Earthquake
(from Seven Words)
The voices of self are ended. A sepia
penumbra clears round a moon of blood.
The ancient temple cloth, purple thread
twisted with blue
and scarlet, thick linen protecting other people
all these years you’ve lived
from what is dangerous and sacred,
tears in two. Earth trembles and will not stop.
Feldspar, formed on the abyssal plain
of the ocean floor
splits presto and goes on splitting. Rocks crack
like cannon-fire
and distant mountains of East Nazareth
echo in aftershock
over limestone braille
in the Dead Sea Rift or Fault
over aquifers, flint and fissured chalk
and barbed wire
on the Mount of Olives.
Violence. Take your finger off the edge
and it snaps back like a rubber band
shaking our ground from top to bottom.
Buckling. Compression. A spear jabs through
one interspace between the ribs
and water gushes out with blood from the fluid sac.
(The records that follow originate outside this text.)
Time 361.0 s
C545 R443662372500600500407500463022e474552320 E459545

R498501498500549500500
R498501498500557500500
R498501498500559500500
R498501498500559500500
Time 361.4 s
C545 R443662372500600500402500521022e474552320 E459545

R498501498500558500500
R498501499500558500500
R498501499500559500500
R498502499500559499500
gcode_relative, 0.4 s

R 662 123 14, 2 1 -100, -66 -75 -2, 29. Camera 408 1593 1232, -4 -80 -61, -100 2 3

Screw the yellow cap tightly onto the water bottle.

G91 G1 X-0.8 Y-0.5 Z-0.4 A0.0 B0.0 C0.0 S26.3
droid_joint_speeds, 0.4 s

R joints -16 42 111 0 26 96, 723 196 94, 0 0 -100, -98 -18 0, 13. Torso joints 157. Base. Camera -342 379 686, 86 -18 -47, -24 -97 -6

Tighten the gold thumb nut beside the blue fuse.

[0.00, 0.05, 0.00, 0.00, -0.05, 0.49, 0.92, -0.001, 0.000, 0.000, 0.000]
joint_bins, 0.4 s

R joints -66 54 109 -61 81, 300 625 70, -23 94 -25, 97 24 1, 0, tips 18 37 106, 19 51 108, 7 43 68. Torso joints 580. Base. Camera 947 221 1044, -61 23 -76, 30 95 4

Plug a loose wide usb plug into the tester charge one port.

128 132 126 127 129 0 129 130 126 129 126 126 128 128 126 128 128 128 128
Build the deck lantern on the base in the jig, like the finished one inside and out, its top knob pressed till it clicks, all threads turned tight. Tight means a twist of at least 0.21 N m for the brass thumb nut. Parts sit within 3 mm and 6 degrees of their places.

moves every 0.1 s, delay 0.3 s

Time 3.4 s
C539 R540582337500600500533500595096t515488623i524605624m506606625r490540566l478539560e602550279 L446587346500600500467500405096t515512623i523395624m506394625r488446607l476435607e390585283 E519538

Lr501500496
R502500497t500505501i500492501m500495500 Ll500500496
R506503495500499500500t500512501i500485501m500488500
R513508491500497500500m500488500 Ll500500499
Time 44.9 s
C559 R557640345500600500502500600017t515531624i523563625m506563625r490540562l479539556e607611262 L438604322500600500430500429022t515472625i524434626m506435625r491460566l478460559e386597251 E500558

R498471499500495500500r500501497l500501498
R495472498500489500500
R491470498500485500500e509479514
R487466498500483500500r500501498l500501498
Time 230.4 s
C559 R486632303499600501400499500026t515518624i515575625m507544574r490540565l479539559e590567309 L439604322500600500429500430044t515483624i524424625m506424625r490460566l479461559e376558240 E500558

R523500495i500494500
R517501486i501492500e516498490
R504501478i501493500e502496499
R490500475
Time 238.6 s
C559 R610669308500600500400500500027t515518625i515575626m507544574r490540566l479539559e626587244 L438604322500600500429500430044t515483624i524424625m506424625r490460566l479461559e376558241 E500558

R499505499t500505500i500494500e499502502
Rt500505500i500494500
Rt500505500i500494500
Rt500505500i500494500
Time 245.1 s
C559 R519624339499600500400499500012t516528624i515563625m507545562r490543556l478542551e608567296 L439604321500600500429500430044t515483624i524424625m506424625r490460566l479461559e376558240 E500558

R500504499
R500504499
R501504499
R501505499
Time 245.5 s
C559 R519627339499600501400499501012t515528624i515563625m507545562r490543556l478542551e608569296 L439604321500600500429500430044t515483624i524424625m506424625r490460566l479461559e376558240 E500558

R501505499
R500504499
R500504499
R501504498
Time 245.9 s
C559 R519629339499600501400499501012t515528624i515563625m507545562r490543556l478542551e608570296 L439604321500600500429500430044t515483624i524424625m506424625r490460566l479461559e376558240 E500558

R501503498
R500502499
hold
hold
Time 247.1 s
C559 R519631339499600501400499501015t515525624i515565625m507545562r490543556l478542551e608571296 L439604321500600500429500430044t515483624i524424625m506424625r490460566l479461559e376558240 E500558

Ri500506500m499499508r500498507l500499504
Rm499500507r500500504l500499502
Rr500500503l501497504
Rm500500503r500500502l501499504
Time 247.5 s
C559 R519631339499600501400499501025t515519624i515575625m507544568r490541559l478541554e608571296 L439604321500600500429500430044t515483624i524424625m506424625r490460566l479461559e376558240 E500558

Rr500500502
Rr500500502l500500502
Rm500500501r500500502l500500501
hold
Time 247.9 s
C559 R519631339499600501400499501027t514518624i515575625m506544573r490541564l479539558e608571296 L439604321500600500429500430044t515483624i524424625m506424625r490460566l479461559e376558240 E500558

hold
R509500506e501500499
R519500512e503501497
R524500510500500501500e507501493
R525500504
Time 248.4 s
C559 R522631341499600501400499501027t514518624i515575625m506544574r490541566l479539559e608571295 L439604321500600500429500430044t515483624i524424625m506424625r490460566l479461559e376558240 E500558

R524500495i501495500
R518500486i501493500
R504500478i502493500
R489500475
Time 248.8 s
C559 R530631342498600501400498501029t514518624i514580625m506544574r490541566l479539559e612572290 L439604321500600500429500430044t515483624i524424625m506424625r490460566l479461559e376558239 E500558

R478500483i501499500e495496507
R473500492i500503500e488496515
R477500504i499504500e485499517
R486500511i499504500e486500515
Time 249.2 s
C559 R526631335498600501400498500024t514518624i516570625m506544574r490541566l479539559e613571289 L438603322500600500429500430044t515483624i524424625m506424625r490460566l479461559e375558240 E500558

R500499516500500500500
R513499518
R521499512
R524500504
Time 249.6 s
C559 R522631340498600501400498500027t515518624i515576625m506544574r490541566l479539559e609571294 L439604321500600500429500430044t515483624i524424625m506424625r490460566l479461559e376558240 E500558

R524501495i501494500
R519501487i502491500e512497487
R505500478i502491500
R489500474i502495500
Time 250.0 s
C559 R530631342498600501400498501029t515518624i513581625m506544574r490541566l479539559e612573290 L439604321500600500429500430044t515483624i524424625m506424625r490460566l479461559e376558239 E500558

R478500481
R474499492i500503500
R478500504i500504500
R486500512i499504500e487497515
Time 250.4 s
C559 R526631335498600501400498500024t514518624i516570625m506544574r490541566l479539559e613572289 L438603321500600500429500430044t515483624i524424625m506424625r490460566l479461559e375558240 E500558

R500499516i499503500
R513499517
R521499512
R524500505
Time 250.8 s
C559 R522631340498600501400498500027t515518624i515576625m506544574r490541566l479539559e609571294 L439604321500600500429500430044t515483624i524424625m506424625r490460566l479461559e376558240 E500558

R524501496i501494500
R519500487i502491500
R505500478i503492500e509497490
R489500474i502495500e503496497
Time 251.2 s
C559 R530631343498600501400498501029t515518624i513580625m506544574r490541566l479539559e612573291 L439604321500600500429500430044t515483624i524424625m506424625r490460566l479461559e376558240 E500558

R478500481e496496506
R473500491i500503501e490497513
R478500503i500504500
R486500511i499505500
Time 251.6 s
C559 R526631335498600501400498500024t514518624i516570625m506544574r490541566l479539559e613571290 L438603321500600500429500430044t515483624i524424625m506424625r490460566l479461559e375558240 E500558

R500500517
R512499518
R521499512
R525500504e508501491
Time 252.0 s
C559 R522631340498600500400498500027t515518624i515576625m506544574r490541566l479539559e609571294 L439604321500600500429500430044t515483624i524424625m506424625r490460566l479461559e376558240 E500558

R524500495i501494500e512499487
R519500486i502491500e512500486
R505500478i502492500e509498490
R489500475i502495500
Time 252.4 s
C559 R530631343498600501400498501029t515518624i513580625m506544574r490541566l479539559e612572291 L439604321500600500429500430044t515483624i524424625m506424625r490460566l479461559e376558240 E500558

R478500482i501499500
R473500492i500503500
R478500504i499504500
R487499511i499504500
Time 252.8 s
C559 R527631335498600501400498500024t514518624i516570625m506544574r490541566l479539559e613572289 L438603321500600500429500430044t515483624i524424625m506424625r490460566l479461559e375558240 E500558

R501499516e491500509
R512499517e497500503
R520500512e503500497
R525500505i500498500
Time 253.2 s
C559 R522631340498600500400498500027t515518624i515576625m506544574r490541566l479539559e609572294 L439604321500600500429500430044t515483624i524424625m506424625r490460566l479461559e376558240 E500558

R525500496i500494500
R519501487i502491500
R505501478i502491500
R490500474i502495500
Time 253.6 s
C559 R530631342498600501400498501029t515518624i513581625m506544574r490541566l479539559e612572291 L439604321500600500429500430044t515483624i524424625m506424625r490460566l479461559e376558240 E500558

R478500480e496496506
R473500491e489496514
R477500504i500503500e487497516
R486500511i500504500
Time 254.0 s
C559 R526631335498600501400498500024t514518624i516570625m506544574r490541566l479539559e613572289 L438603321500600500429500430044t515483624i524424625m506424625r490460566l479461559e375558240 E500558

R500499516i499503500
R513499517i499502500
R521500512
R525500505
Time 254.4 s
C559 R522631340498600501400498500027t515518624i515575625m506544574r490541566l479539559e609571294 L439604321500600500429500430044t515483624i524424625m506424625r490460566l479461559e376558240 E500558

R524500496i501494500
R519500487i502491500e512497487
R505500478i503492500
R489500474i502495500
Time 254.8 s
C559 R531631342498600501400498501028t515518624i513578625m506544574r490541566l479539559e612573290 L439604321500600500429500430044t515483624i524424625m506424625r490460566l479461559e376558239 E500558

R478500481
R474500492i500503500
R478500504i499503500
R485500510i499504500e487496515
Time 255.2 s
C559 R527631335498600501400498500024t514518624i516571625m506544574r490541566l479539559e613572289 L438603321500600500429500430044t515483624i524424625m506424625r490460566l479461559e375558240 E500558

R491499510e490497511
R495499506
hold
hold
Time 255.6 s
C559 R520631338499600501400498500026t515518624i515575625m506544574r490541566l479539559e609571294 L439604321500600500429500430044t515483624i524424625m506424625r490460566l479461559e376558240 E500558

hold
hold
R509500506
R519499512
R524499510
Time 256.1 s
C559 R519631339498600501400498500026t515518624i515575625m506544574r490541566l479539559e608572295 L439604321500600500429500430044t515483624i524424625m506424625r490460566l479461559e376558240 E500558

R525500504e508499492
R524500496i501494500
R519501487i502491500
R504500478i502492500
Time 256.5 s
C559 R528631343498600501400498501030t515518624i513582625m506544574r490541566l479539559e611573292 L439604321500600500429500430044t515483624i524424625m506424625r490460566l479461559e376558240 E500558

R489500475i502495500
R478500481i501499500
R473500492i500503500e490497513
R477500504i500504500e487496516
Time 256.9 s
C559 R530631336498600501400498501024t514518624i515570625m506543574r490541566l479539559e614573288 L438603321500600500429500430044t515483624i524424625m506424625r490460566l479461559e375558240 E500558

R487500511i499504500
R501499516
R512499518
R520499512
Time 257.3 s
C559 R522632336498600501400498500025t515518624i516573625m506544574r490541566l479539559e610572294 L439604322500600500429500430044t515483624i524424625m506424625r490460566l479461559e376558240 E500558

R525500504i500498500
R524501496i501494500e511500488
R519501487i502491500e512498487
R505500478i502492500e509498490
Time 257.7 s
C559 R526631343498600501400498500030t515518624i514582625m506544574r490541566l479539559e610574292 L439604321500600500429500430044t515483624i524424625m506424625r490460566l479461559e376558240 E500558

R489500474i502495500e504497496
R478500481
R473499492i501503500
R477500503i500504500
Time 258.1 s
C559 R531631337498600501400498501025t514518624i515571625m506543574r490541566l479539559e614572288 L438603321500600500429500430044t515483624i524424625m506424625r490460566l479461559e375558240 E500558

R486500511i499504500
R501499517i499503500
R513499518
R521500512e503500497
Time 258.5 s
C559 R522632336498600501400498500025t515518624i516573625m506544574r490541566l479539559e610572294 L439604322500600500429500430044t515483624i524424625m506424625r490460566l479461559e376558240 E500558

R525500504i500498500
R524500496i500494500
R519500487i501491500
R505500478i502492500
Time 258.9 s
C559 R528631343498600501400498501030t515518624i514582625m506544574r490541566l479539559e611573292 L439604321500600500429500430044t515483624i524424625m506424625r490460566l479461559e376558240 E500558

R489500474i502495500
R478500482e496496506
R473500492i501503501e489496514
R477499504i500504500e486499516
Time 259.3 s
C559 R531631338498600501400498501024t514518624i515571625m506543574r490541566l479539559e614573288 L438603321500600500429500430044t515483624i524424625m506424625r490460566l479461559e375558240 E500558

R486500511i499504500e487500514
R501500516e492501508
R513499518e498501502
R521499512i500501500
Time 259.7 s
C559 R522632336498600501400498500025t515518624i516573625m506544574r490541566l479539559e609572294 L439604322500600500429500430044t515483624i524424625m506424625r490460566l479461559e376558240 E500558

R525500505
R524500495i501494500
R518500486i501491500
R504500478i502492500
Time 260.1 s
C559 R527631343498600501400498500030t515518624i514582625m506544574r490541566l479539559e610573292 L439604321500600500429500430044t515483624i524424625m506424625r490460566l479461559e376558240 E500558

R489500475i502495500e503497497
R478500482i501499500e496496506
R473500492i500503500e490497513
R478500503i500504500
This is the end of everything you’ve been.
God is what God does. You are the earth.
The outer world, body’s integument, the layers
of all that’s happened in a life,
the bastions of defence and muddled litter
of experience, are bleeding out like dye
into a shroud. We are rhythmic animals
and our prayer
is breath. We don’t need veil:
the mystery we call soul
is no password-protected secret
but an invitation.
You’ll get there. You’re neither victim
nor a hero. You’ve come home
to new
possibilities of you. The night glides by.
Clouds move silver fast and free across the sky.